PDF Splitting
One of the things that I find myself needing to do every couple years is split and recombine PDF files. In this case, I'm playing in a Pathfinder game that starts this week. I own PDFs of the rulebooks, and I wanted to do the following:
- Pull out the sections that I was using from across three books (class, race, skills, some spells, etc.)
- Reorder and combine these into a single, smaller PDF
- Load the combined PDF onto my tablet (allows quicker browsing, eliminates the need to switch between PDFs)
There are lots of ways to split and merge PDFs (according to the internet anyway), but as it turned out the PDFs that I had a "psuedo-DRM" that disallowed page splitting.

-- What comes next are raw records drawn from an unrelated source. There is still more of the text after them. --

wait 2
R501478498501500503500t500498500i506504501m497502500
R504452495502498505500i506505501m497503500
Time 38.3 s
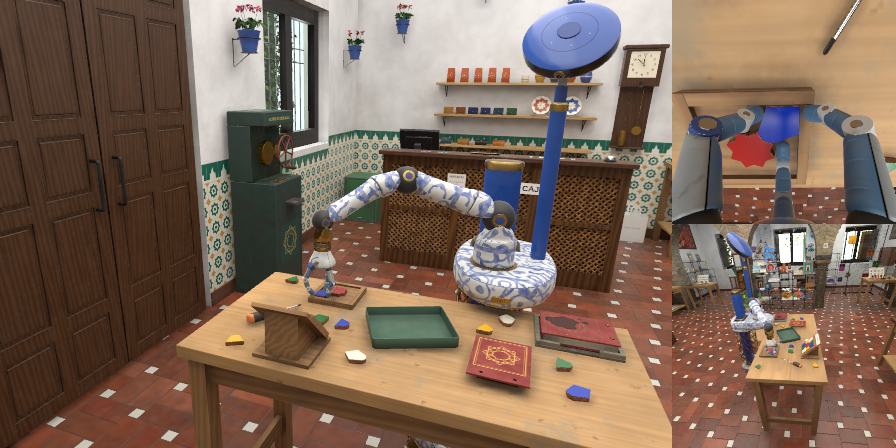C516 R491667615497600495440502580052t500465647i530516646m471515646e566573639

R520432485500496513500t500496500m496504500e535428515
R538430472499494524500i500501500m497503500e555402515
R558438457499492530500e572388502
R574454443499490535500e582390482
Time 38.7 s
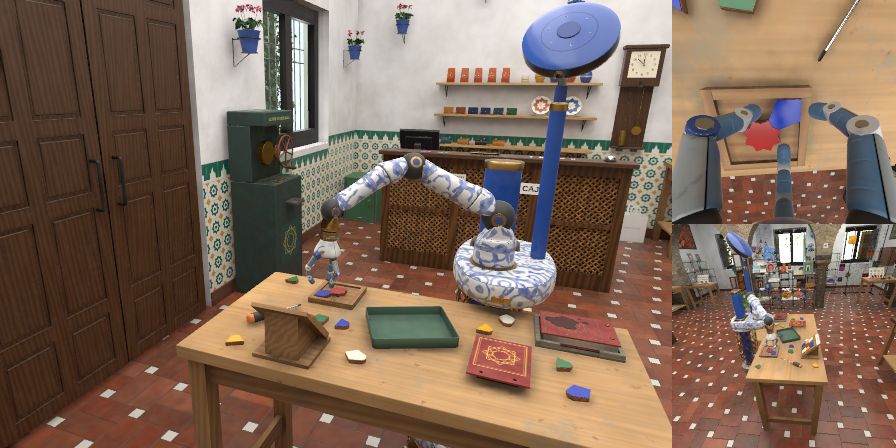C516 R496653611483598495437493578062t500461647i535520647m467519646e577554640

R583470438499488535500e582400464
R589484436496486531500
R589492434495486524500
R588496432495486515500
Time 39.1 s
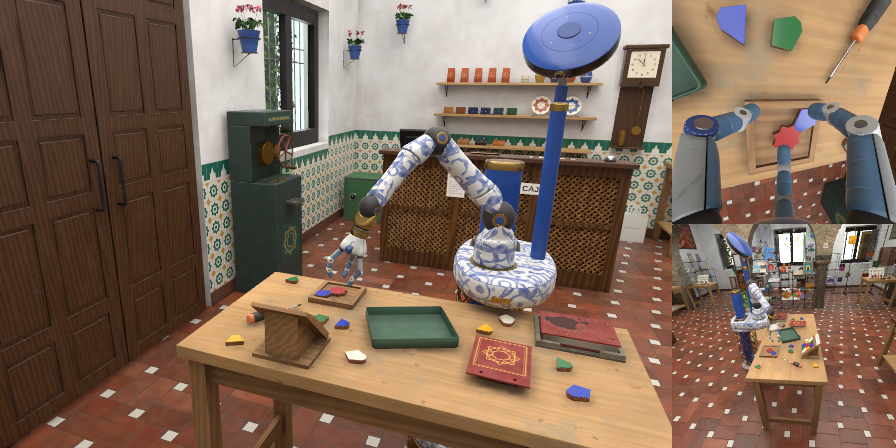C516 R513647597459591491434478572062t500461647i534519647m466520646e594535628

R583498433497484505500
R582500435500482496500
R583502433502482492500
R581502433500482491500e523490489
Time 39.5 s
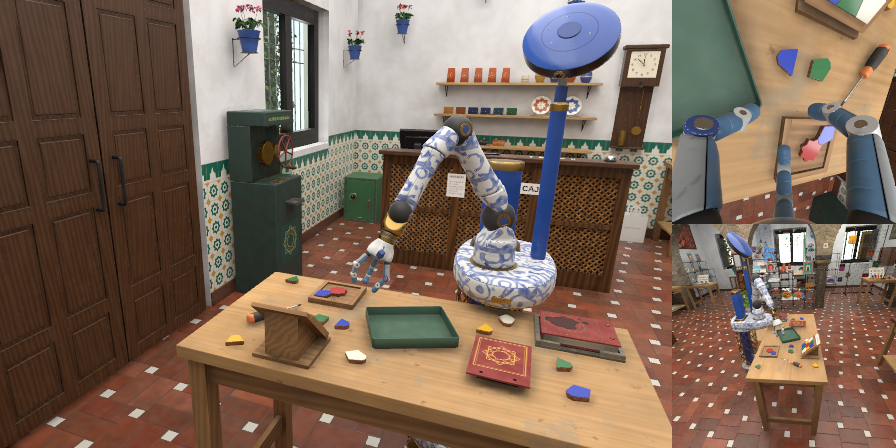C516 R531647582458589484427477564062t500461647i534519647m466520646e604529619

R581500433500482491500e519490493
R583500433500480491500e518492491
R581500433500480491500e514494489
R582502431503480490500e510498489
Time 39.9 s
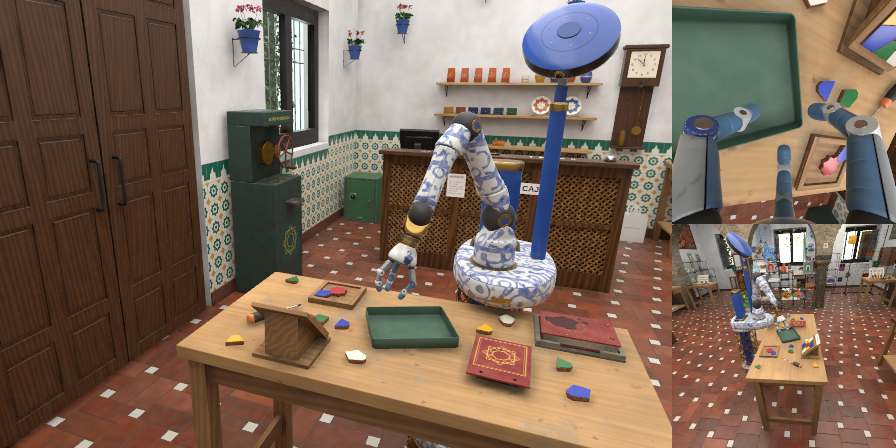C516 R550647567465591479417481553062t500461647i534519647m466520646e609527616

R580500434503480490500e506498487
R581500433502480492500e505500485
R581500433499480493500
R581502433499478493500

Thankfully I finally found a way around all that.
I ended up using The PDF Toolkit (pdftk), which seems like very nice software, except for one thing -- it still respects the OwnerPassword and whatever flag says I can't pull subsets of pages out. However, I found a submitted patch (that wasn't accepted into my Debian distribution) here: https://bugs.launchpad.net/ubuntu/+source/pdftk/+bug/127389.

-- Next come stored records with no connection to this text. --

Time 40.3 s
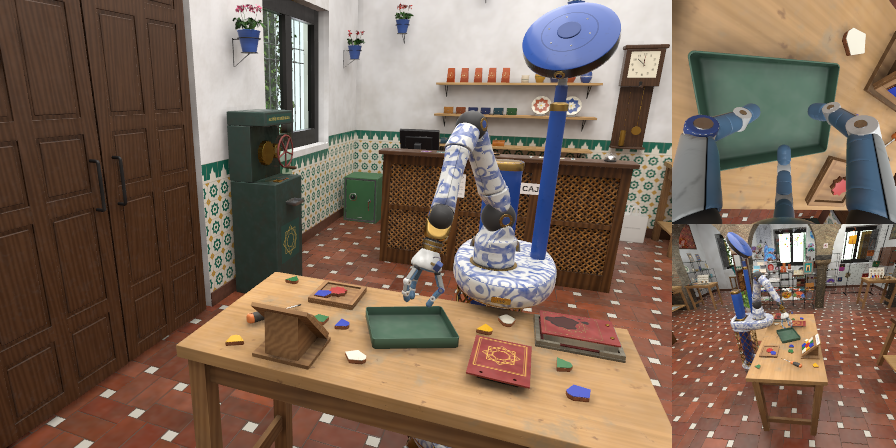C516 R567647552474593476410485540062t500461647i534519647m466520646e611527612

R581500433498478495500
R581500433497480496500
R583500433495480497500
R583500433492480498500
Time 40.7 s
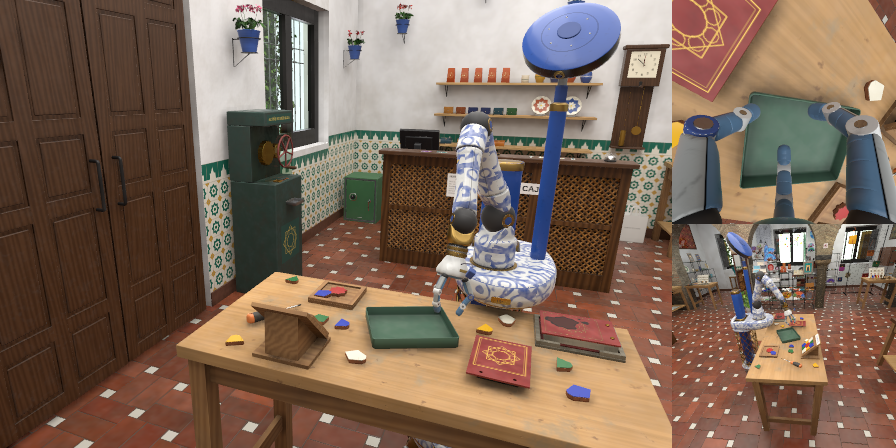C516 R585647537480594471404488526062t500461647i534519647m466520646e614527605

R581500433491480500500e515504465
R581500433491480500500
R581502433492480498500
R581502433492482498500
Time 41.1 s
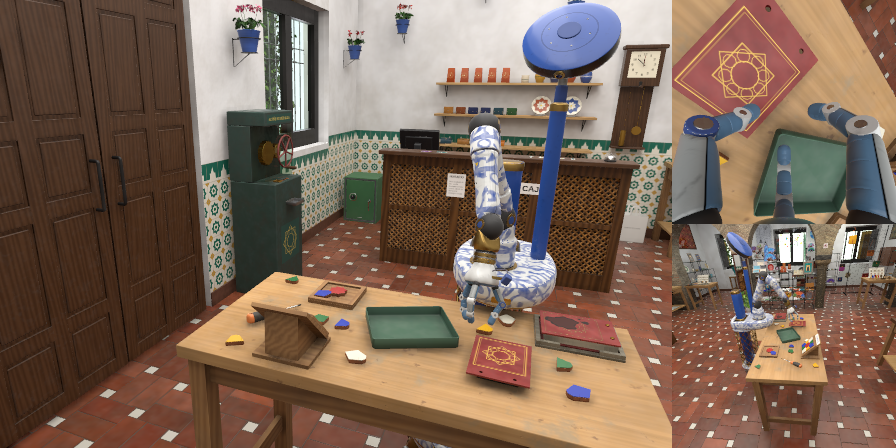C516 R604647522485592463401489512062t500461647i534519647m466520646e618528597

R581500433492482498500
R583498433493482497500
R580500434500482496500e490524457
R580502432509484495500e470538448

The actual patch file is located here: https://launchpadlibrarian.net/8541628/pdftk-1.12_user_pw.patch
And in case it gets moved/removed, here is the change:
diff -ur -x '*.o' -x '*.a' -x '*.class' -x tags -x '*.h' -x pdftk pdftk-1.12.orig/java_libs/com/lowagie/text/pdf/PdfReader.java pdftk-1.12/java_libs/com/lowagie/text/pdf/PdfReader.java --- pdftk-1.12.orig/java_libs/com/lowagie/text/pdf/PdfReader.java 2004-10-23 02:22:44.000000000 +0200 +++ pdftk-1.12/java_libs/com/lowagie/text/pdf/PdfReader.java 2006-03-28 21:15:37.000000000 +0200 @@ -107,7 +107,7 @@ protected char pdfVersion; protected PdfEncryption decrypt; protected byte password[] = null; //added by ujihara for decryption - protected boolean passwordIsOwner= false; // added by ssteward + protected boolean passwordIsOwner= true; protected ArrayList strings = new ArrayList(); protected boolean sharedStreams = true; protected boolean consolidateNamedDestinations = false;
Thanks gsauthof, whoever you are! I applied the patch, rebuilt pdftk from source (semi-confusing instructions, make sure you have gcj installed. Also, it doesn't hurt to install pdftk from aptitude just to get the prereqs, and then uninstall only the pdftk package -- I don't know how to do this, so I uninstalled it, looked at all the other "unused" packages it uninstalled, and then manually installed them back again).
Grab a page or subset of pages
pdftk Pathfinder\ Roleplaying\ Game\ -\ Core\ Rulebook.pdf cat 25 output Half-Elves.pdf
pdftk Pathfinder\ Roleplaying\ Game\ -\ Advanced\ Players\ Guide.pdf cat 55-65 output summoner.pdf
Recombine the pages into a pdf
pdftk summoner.pdf Half-Elves.pdf cat output My-Summoner.pdf
You can actually do these in a single step with some fancy pdftk options, but this was more straightforward to me (and you can double check the extraction, since the page numbers are not necessarily clear in PDFs).
Victory!